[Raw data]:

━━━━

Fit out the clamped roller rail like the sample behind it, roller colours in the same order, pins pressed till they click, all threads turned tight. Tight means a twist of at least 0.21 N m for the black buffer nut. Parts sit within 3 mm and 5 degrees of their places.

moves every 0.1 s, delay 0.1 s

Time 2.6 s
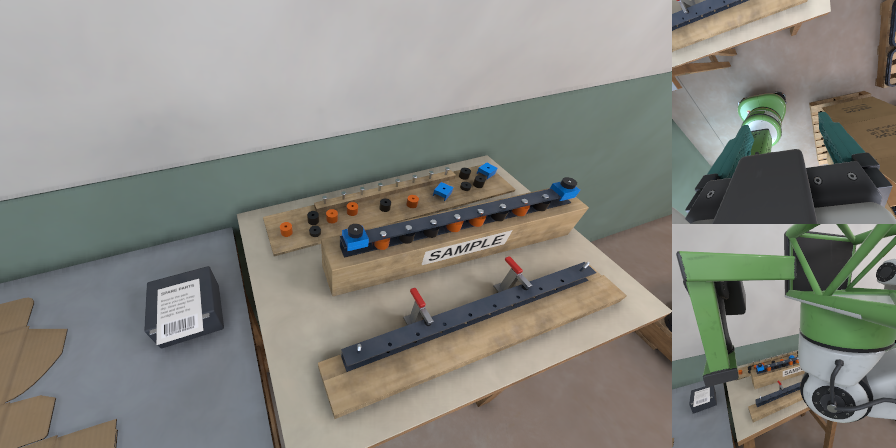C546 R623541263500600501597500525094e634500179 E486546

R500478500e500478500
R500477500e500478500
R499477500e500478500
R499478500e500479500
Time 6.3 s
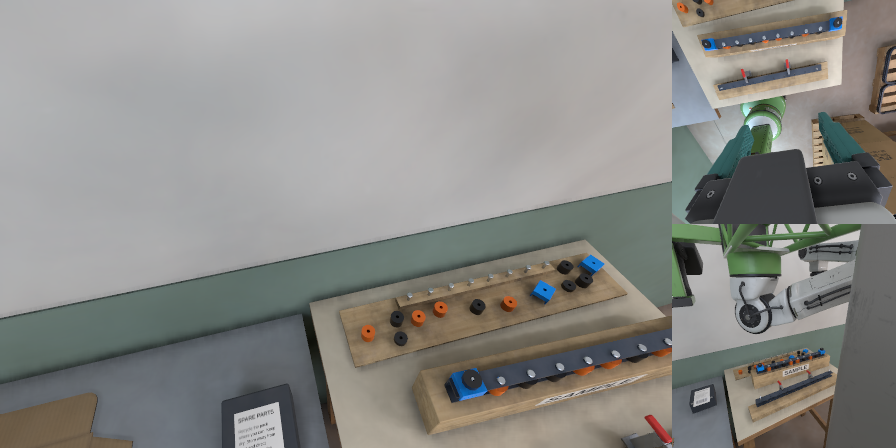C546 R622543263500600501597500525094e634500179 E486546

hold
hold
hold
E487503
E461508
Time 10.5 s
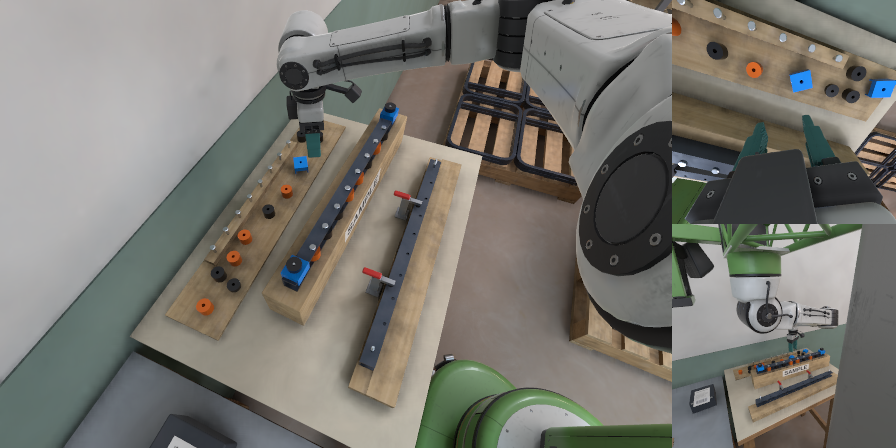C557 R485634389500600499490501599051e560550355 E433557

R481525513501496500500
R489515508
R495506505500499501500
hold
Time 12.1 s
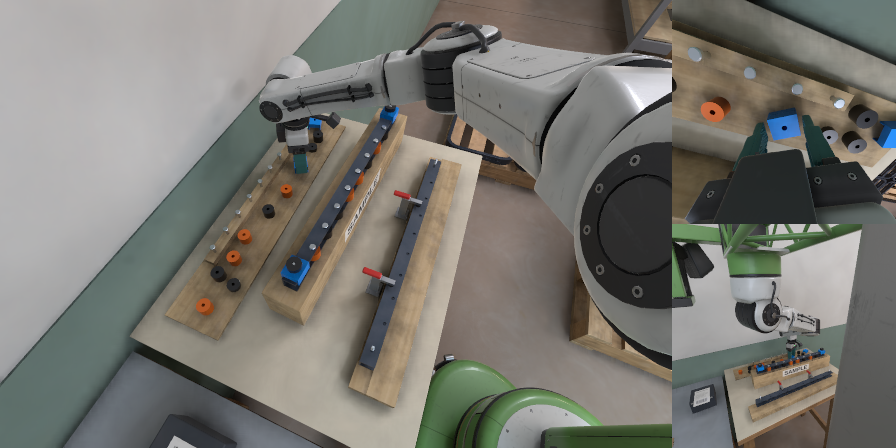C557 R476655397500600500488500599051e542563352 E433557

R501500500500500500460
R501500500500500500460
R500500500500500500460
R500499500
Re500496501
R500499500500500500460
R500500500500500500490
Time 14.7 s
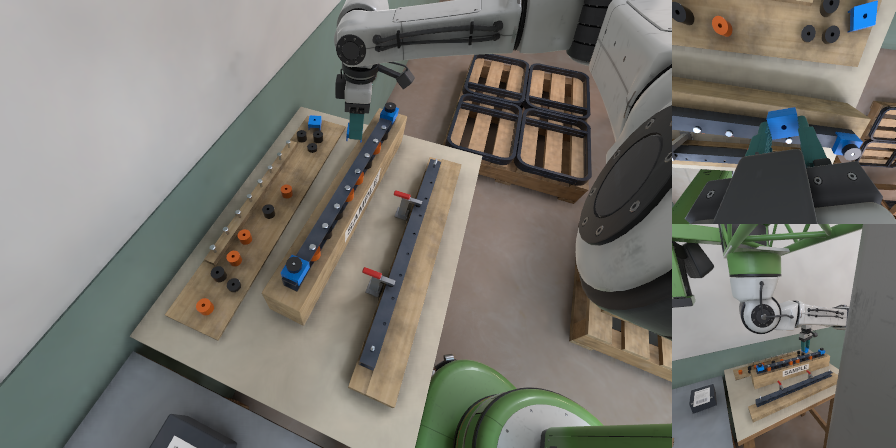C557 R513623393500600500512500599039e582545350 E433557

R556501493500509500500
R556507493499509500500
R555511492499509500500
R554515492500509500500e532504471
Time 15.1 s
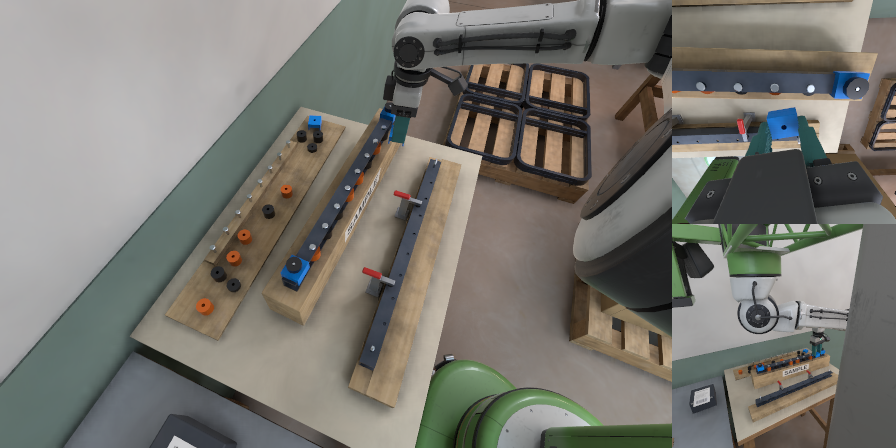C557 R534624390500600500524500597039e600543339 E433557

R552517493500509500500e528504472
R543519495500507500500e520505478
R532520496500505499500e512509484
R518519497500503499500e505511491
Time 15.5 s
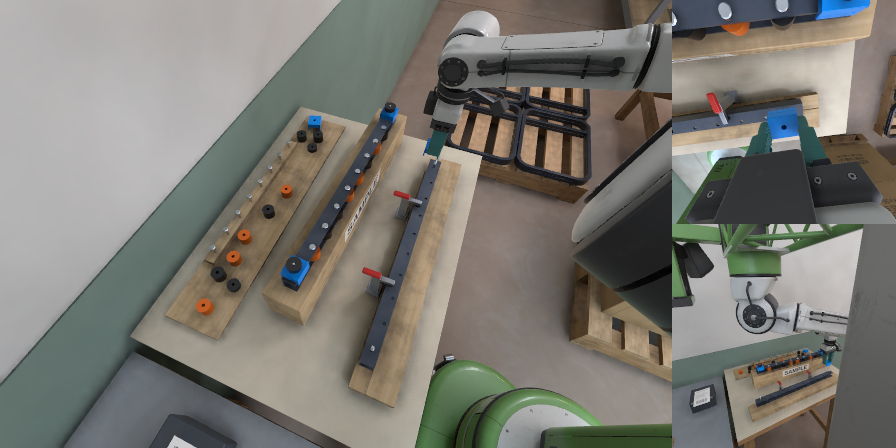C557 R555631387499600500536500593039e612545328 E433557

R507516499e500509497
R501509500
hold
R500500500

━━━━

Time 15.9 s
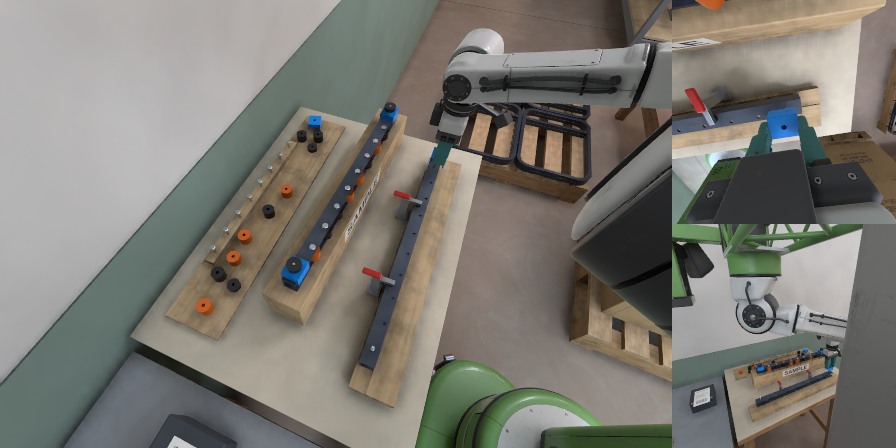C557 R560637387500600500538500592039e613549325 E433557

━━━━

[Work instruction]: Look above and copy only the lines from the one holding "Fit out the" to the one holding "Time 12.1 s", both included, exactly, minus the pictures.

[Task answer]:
Fit out the clamped roller rail like the sample behind it, roller colours in the same order, pins pressed till they click, all threads turned tight. Tight means a twist of at least 0.21 N m for the black buffer nut. Parts sit within 3 mm and 5 degrees of their places.

moves every 0.1 s, delay 0.1 s

Time 2.6 s
C546 R623541263500600501597500525094e634500179 E486546

R500478500e500478500
R500477500e500478500
R499477500e500478500
R499478500e500479500
Time 6.3 s
C546 R622543263500600501597500525094e634500179 E486546

hold
hold
hold
E487503
E461508
Time 10.5 s
C557 R485634389500600499490501599051e560550355 E433557

R481525513501496500500
R489515508
R495506505500499501500
hold
Time 12.1 s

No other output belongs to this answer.